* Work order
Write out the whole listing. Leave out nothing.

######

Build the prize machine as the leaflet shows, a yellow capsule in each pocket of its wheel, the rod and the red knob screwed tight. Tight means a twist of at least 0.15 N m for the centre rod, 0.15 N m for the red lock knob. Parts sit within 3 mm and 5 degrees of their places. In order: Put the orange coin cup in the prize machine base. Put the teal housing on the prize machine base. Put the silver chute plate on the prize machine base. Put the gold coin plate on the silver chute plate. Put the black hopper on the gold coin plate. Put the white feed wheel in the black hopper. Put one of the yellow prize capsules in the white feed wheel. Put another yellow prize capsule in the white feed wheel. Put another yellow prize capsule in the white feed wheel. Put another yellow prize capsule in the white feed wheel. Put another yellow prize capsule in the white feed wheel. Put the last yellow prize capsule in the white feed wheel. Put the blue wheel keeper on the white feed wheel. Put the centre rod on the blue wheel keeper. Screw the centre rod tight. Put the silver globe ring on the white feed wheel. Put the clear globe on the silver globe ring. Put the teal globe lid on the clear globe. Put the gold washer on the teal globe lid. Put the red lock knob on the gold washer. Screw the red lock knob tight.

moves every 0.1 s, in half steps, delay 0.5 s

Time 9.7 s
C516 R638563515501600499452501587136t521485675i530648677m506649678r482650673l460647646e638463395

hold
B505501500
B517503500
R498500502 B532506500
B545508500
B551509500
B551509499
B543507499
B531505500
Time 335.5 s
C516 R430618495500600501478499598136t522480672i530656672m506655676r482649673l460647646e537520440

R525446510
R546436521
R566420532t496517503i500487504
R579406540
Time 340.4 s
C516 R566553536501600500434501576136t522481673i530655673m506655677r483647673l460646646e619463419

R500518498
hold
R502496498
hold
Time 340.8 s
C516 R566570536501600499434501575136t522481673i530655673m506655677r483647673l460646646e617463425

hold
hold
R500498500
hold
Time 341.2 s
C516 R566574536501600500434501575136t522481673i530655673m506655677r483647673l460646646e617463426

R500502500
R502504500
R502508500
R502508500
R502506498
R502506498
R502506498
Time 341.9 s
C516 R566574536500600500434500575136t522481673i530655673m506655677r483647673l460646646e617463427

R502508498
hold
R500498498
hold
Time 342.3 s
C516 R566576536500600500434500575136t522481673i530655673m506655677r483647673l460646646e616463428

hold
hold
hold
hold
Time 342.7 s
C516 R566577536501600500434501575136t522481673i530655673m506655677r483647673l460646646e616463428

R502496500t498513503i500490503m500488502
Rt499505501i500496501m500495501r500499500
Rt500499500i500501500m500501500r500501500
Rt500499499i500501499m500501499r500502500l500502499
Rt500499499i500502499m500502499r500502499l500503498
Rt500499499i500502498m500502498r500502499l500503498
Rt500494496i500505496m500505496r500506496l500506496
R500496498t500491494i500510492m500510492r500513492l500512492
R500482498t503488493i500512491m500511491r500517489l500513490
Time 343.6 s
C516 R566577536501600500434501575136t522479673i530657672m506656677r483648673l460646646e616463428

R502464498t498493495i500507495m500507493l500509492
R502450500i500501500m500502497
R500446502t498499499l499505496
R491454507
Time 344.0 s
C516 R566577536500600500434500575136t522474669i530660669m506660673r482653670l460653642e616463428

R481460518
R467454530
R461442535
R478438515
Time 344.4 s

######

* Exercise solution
Build the prize machine as the leaflet shows, a yellow capsule in each pocket of its wheel, the rod and the red knob screwed tight. Tight means a twist of at least 0.15 N m for the centre rod, 0.15 N m for the red lock knob. Parts sit within 3 mm and 5 degrees of their places. In order: Put the orange coin cup in the prize machine base. Put the teal housing on the prize machine base. Put the silver chute plate on the prize machine base. Put the gold coin plate on the silver chute plate. Put the black hopper on the gold coin plate. Put the white feed wheel in the black hopper. Put one of the yellow prize capsules in the white feed wheel. Put another yellow prize capsule in the white feed wheel. Put another yellow prize capsule in the white feed wheel. Put another yellow prize capsule in the white feed wheel. Put another yellow prize capsule in the white feed wheel. Put the last yellow prize capsule in the white feed wheel. Put the blue wheel keeper on the white feed wheel. Put the centre rod on the blue wheel keeper. Screw the centre rod tight. Put the silver globe ring on the white feed wheel. Put the clear globe on the silver globe ring. Put the teal globe lid on the clear globe. Put the gold washer on the teal globe lid. Put the red lock knob on the gold washer. Screw the red lock knob tight.

moves every 0.1 s, in half steps, delay 0.5 s

Time 9.7 s
C516 R638563515501600499452501587136t521485675i530648677m506649678r482650673l460647646e638463395

hold
B505501500
B517503500
R498500502 B532506500
B545508500
B551509500
B551509499
B543507499
B531505500
Time 335.5 s
C516 R430618495500600501478499598136t522480672i530656672m506655676r482649673l460647646e537520440

R525446510
R546436521
R566420532t496517503i500487504
R579406540
Time 340.4 s
C516 R566553536501600500434501576136t522481673i530655673m506655677r483647673l460646646e619463419

R500518498
hold
R502496498
hold
Time 340.8 s
C516 R566570536501600499434501575136t522481673i530655673m506655677r483647673l460646646e617463425

hold
hold
R500498500
hold
Time 341.2 s
C516 R566574536501600500434501575136t522481673i530655673m506655677r483647673l460646646e617463426

R500502500
R502504500
R502508500
R502508500
R502506498
R502506498
R502506498
Time 341.9 s
C516 R566574536500600500434500575136t522481673i530655673m506655677r483647673l460646646e617463427

R502508498
hold
R500498498
hold
Time 342.3 s
C516 R566576536500600500434500575136t522481673i530655673m506655677r483647673l460646646e616463428

hold
hold
hold
hold
Time 342.7 s
C516 R566577536501600500434501575136t522481673i530655673m506655677r483647673l460646646e616463428

R502496500t498513503i500490503m500488502
Rt499505501i500496501m500495501r500499500
Rt500499500i500501500m500501500r500501500
Rt500499499i500501499m500501499r500502500l500502499
Rt500499499i500502499m500502499r500502499l500503498
Rt500499499i500502498m500502498r500502499l500503498
Rt500494496i500505496m500505496r500506496l500506496
R500496498t500491494i500510492m500510492r500513492l500512492
R500482498t503488493i500512491m500511491r500517489l500513490
Time 343.6 s
C516 R566577536501600500434501575136t522479673i530657672m506656677r483648673l460646646e616463428

R502464498t498493495i500507495m500507493l500509492
R502450500i500501500m500502497
R500446502t498499499l499505496
R491454507
Time 344.0 s
C516 R566577536500600500434500575136t522474669i530660669m506660673r482653670l460653642e616463428

R481460518
R467454530
R461442535
R478438515
Time 344.4 s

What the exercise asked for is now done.